Hummer looked over his shoulder, then stepped back into the holding room, pushing the door most of the way closed. “Listen to me, Driver. I don’t know what you did to piss off the Highway People, but it must have been pretty goddamn serious for you to wind up here. The folks who come to this place, they don’t drive in, and they sure as hell don’t leave . Nobody just passes through here, the Highway People won’t let them. But you , you’re getting special treatment. I can’t tell you whether or not you’re gonna leave here alive because I don’t get to make that call, but I can tell you that no one, the Highway People included, has any intention of harming you. Anything that might or might not happen to you will be your own doing, not ours.”

I was still trying to get past I can’t tell you whether or not you’re gonna leave here alive when I heard myself asking, “Who are the Highway People?”

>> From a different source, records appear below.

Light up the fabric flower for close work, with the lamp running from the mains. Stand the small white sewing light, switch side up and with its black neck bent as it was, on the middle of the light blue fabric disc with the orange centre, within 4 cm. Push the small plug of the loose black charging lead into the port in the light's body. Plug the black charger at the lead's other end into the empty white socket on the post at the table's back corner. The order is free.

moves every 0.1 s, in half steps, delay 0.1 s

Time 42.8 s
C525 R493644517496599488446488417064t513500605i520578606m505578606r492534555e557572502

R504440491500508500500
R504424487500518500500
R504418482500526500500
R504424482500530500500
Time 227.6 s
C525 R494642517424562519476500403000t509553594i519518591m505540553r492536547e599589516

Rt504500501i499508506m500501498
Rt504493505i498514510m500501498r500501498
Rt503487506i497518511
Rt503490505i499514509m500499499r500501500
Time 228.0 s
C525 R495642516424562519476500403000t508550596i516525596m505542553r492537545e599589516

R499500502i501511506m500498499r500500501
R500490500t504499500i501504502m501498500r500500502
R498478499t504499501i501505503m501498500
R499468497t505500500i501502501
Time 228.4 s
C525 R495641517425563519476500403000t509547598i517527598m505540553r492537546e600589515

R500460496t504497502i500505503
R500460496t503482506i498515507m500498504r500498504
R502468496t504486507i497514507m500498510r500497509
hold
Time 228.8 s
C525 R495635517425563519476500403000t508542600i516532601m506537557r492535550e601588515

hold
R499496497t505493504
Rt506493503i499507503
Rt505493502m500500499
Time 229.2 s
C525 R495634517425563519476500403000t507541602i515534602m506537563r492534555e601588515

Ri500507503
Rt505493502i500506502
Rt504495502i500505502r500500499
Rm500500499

Hummer shrugged. “That’s just what we call them. I don’t know what their actual names are—hell, I don’t even know if they have names. They’ve been around as long as there have been roads and cars. I guess they’re…I dunno…the gods of the road.”

“Have you ever seen them?”

“Once. Right after the accident. They came for me and Dash.” He was staring out at something only he could see. For the first time that night, he looked so much older than his years. “I remember,” he said, “that the windows were rolled halfway down—it was a warm night, Dash had his open and so did I, so when we went over the bridge and hit the water below, these…these swords of water slashed through the interior. I guess that happened because when we hit, we made a mother of a splash, it happened so fast, and we were both panicking because the interior was filling up and we were trying to get our seatbelts undone…Dash’s arms were flailing all over the place and he kept looking in the back seat for something, and I remember…I remember that those first swords of water felt like they’d actually gone in , y’know? Straight through flesh and into the bone. Even though everything was happening very fast and I knew it was happening very fast, in my eyes it was all in slow motion. Getting my seat belt off and then trying to help Dash with his, and that’s when I saw that he was already dead. His arms weren’t flailing, they were just floating, and the reason he was looking in the back seat was because his head had slammed against the dashboard and he’d broken his neck.” He looked back at me. “His head had just… turned around like that, and I could see where a good portion of his skull had been caved in. I undid his seat belt, anyway, and even though we were sinking there was still an air pocket inside, and I tried to get to it, and that’s when the semi that I’d hit came over the side of the bridge and landed on top of us. I felt my back shatter, and then it was dark and cool and quiet, and then a hand gripped my arm, and I opened my eyes and there was this…this shadow floating over me. It had silver eyes, and I knew it was going to help me. ‘Make sure you get my brother,’ I said to it. And it pointed over to another shadow with silver eyes that was pulling Dash out of the car. They swam away so smoothly, it was kind of graceful.